IRF is used on Comware switches (and some routers as well now) to virtualize 2 or more devices as 1 virtual device.
This is a very convenient way to simplify the network setup and management. Although IRF is very easy in the daily use, we should not forget that it actually runs on multiple physical switches, so the under the hood, multiple switch ASICs and forwarding tables have to be kept in sync.
This post covers a scenario where IRF needs some additional configuration in order to make sure it still behaves as “1” switch.
Scenario: Layer2 MAC moves
Introduction of IRF MAC-Learning
When a PC is moved from a port on unit1 to a port on unit2, the MAC address of the PC will be removed when the link goes down, and will be learned again when the link on the port of unit2 comes up.
In the IRF display mac-address output, you would simply see the MAC on interface G1/0/1 first, and next on interface G2/0/1.
What you don’t see is the fact that both unit ASICs actually perform independent hardware based MAC learning.
So for the initial user on a port of unit1, the MAC address of the PC will be learned by unit2 on the internal IRF port, which is not shown in the display mac-address output (which simply shows the external ports, not the internal IRF ports).
When the PC is moved to a port on unit2, unit2 will learn the MAC on G2/0/1, but unit1 will learn the MAC on the internal IRF port again.
While this works fine for normal scenario’s, it can be challenging in combination with wireless APs configured for local forwarding.
Wireless AP with local forwarding connected to IRF
Let’s assume there is an IRF system with 2 units, each of them has an AP connected to a local port. Both APs are configured with the same SSID and perform local forwarding (local breakout).
A wireless PC is connected to AP1 (on unit1), so IRF unit1 will learn the user MAC on the AP port, e.g. G1/0/24. IRF unit2 will learn the user MAC on the internal IRF port.
When traffic arrives on the IRF system from an uplink port (assume a link-aggregation to e.g. a core switch) for this user, traffic can enter on unit1, and will be locally delivered.
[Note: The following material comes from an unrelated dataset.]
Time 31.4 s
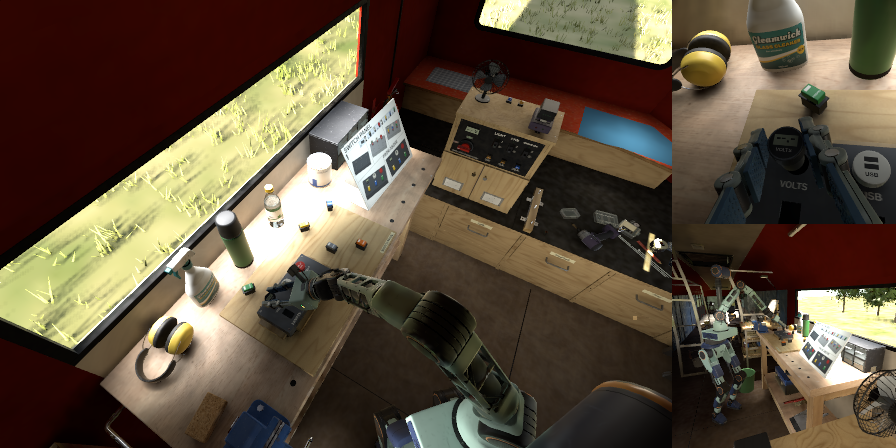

If traffic arrives through the uplink of unit2, it will be switched over the IRF port to unit1, who will deliver it to the user.
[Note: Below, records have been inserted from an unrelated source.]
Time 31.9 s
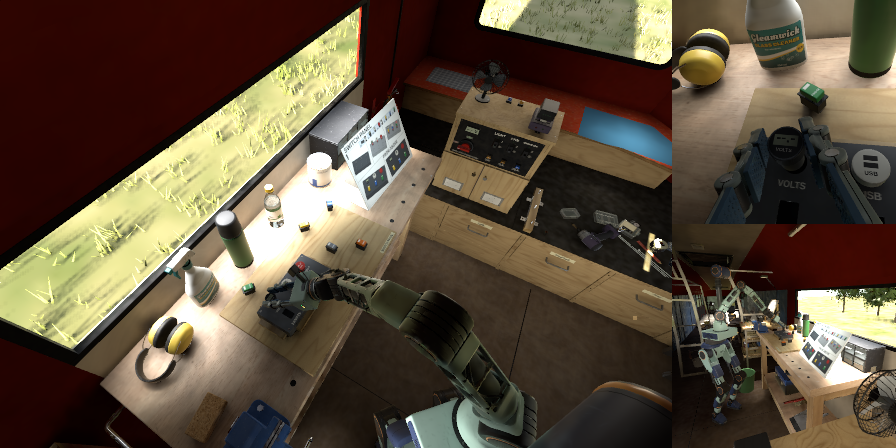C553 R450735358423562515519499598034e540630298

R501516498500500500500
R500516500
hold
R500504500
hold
For this scenario, we will focus on the first example: traffic destined to the wireless user enters the IRF through an uplink of unit1.
Impact of Wireless roaming
Now the user roams from AP1 to AP2.
The wireless device has for instance a unicast session with continuous traffic with a device connected behind the core switch (traffic through the link-aggregation uplink).
At the moment the device roams, there is no physical link state change on the IRF system, since the AP port will remain online.
Unit2 will now learn the MAC address of the user through the local port of AP2 (e.g. G2/0/24), so the unit2 MAC tables will be updated. The unicast session to the uplink device will still work, since the MAC of the target device is still on the uplink link-agg.
However, the return traffic of the unicast session may be impacted.
a/ If the core system happens to use the link to unit2 (1 of the 2 links of the link-aggregation), unit2 will receive the packet with destination address of the wireless user. Since it just learned this MAC on the AP2 port, it can just deliver the frame.
b/ If the core system happens to use the link to unit1 (the other link of the link-aggregation), unit1 will receive the packet with destination address of the wireless user. Since the unit1 hardware MAC tables have not been updated yet (this would occur when the wireless user sends a broadcast), unit1 would still forward the frame out to AP1 (on G1/0/24).
This may affect the user traffic experience when performing roaming.
The same may be experienced for any user connected to unit1 (or other wireless users connected to other APs on unit1) who would be communicating with the wireless PC user.
For these scenerio’s, it is possible to enable IRF (control plane based) MAC learning propagation. When a member of the IRF system learns a new MAC address, it will notify the other members of this.
So now, any traffic coming in after the roam, would nearly instantly be forwarded by unit1 to unit2 thanks to this configuration.
Configuration on Comware5 and Comware7
Both Comware5 and Comware7 have support for this feature.
<switch> system-view [switch] mac-address mac-roaming enable
The config guides recommend this feature only for the mentioned scenario (Wireless APs with local forwarding).
This is probably due to the fact that the CPU (IRF control plane) now needs to propagate the learned MAC Addresses. In case there would be e.g. a loop and a mac-flap, this may impact the CPU load.